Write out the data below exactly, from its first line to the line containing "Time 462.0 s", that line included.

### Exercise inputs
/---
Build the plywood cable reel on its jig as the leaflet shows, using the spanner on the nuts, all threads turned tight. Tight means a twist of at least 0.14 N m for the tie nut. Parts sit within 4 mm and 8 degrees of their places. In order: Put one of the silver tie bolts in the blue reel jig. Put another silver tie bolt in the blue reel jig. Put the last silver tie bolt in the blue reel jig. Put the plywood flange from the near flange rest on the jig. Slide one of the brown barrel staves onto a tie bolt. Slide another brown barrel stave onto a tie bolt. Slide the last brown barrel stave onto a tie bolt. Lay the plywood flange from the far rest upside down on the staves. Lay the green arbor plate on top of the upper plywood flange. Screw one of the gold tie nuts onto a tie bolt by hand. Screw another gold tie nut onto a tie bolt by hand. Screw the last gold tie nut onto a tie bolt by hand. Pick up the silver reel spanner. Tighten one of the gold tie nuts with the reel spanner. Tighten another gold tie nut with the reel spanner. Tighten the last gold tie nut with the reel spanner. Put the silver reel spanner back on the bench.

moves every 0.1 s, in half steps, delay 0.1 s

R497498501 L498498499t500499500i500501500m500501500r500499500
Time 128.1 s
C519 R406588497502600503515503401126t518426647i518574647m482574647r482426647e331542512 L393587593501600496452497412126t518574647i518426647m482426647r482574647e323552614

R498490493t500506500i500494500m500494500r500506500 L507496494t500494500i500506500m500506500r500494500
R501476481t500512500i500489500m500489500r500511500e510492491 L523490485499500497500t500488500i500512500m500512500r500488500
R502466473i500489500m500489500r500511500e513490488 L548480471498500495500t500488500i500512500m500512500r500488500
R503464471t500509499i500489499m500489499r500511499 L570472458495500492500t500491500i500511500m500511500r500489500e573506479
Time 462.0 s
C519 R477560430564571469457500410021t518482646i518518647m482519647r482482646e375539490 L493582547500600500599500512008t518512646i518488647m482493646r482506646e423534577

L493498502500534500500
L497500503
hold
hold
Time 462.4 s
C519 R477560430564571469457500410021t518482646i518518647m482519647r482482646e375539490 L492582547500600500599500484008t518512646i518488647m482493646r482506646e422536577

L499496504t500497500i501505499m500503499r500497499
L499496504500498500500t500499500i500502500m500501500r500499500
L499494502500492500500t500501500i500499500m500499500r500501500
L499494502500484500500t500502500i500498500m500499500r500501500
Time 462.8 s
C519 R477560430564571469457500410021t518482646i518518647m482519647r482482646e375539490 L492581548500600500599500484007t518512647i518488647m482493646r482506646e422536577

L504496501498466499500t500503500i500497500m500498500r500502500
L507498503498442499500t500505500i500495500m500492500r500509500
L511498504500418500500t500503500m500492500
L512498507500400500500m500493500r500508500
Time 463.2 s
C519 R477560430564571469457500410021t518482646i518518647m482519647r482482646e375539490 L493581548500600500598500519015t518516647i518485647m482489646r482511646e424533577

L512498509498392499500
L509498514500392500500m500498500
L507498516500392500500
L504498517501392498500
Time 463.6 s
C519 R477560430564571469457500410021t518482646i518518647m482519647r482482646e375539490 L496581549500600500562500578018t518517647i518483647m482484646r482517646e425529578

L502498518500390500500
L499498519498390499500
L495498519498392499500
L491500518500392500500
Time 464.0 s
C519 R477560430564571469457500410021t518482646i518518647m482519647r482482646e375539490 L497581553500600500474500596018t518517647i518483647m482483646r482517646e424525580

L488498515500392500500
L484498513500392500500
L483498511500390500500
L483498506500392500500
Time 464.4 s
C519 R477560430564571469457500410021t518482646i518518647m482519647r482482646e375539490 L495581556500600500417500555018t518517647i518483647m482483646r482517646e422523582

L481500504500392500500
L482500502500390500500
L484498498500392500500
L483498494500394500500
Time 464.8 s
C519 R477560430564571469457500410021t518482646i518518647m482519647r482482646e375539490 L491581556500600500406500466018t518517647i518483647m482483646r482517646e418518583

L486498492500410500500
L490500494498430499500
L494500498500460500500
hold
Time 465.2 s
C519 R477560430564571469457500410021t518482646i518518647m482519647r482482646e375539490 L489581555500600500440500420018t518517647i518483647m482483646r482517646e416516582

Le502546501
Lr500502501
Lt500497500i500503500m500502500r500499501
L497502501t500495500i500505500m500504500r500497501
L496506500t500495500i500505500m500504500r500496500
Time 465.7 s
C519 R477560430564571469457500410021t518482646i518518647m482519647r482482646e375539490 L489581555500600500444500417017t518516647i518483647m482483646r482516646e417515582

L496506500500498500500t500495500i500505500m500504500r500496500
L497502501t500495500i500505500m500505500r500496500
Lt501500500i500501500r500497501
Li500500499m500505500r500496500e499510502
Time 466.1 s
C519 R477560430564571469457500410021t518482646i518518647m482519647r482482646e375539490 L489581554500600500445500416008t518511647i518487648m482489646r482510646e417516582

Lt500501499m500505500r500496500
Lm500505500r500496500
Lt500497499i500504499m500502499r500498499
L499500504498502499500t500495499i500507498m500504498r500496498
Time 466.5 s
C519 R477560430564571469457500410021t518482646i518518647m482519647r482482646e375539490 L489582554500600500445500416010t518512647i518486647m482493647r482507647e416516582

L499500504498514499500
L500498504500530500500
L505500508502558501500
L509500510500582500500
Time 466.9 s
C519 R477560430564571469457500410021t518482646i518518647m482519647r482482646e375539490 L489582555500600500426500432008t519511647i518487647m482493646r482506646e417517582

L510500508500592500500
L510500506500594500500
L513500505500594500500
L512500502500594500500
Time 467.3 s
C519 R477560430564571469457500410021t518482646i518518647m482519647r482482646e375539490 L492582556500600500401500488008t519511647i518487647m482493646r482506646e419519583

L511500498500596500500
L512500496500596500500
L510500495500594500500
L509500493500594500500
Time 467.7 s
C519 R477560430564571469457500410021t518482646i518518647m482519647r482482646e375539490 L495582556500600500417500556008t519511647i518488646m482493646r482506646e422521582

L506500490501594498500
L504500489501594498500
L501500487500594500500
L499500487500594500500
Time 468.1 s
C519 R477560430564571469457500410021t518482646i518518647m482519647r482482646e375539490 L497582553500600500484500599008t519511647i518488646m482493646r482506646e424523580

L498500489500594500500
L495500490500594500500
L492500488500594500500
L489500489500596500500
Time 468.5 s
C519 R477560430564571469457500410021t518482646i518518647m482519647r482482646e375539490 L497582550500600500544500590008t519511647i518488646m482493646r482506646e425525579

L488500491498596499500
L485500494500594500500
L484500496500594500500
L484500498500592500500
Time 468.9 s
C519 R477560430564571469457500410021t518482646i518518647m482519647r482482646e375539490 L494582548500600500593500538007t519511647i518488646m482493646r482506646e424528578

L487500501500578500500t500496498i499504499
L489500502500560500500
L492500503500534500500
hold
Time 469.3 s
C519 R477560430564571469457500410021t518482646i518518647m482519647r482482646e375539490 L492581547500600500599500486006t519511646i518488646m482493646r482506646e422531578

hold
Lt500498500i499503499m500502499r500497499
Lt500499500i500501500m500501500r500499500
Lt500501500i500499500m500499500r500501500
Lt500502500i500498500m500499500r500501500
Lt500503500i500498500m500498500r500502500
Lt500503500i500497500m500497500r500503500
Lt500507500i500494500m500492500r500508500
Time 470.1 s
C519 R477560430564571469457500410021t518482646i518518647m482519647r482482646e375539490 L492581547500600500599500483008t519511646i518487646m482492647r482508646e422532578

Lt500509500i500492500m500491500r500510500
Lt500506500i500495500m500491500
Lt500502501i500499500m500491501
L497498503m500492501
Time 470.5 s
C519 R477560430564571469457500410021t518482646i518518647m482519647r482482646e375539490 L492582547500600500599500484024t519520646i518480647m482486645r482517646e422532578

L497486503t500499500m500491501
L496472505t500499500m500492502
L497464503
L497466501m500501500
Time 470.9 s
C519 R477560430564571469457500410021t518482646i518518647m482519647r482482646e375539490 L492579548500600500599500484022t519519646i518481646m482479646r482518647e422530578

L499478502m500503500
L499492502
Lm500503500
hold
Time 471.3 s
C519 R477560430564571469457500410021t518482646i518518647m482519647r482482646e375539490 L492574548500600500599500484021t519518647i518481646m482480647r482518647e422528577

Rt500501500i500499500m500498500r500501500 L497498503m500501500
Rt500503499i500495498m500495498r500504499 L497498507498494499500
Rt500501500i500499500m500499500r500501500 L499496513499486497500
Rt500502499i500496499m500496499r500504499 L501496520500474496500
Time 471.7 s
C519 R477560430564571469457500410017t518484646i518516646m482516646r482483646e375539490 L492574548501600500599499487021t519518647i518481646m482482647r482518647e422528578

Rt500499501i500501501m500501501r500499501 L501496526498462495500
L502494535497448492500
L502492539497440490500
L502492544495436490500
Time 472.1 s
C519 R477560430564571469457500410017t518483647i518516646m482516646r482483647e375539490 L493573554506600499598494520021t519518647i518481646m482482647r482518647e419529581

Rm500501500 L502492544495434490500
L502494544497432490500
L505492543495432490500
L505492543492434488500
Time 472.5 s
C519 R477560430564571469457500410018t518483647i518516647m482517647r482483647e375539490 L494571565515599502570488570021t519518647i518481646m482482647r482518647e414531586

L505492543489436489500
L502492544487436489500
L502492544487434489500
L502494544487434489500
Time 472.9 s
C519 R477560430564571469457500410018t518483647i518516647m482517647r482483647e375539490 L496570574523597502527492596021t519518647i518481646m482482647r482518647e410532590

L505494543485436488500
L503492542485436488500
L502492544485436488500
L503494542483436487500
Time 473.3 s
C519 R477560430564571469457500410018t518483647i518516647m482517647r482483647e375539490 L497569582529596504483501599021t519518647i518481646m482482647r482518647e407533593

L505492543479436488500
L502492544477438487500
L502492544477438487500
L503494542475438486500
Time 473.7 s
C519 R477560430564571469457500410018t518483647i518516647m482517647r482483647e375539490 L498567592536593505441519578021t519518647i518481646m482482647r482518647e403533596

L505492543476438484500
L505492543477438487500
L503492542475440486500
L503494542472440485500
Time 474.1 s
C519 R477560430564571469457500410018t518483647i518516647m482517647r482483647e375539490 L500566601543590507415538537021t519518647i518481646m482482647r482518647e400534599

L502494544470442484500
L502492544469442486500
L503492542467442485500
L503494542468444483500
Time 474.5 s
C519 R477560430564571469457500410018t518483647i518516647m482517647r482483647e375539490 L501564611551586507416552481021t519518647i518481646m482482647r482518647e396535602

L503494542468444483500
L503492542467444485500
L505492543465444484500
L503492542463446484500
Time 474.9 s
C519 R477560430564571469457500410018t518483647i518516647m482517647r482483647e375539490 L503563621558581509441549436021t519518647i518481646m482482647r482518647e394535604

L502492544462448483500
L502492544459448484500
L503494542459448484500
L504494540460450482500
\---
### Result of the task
Build the plywood cable reel on its jig as the leaflet shows, using the spanner on the nuts, all threads turned tight. Tight means a twist of at least 0.14 N m for the tie nut. Parts sit within 4 mm and 8 degrees of their places. In order: Put one of the silver tie bolts in the blue reel jig. Put another silver tie bolt in the blue reel jig. Put the last silver tie bolt in the blue reel jig. Put the plywood flange from the near flange rest on the jig. Slide one of the brown barrel staves onto a tie bolt. Slide another brown barrel stave onto a tie bolt. Slide the last brown barrel stave onto a tie bolt. Lay the plywood flange from the far rest upside down on the staves. Lay the green arbor plate on top of the upper plywood flange. Screw one of the gold tie nuts onto a tie bolt by hand. Screw another gold tie nut onto a tie bolt by hand. Screw the last gold tie nut onto a tie bolt by hand. Pick up the silver reel spanner. Tighten one of the gold tie nuts with the reel spanner. Tighten another gold tie nut with the reel spanner. Tighten the last gold tie nut with the reel spanner. Put the silver reel spanner back on the bench.

moves every 0.1 s, in half steps, delay 0.1 s

R497498501 L498498499t500499500i500501500m500501500r500499500
Time 128.1 s
C519 R406588497502600503515503401126t518426647i518574647m482574647r482426647e331542512 L393587593501600496452497412126t518574647i518426647m482426647r482574647e323552614

R498490493t500506500i500494500m500494500r500506500 L507496494t500494500i500506500m500506500r500494500
R501476481t500512500i500489500m500489500r500511500e510492491 L523490485499500497500t500488500i500512500m500512500r500488500
R502466473i500489500m500489500r500511500e513490488 L548480471498500495500t500488500i500512500m500512500r500488500
R503464471t500509499i500489499m500489499r500511499 L570472458495500492500t500491500i500511500m500511500r500489500e573506479
Time 462.0 s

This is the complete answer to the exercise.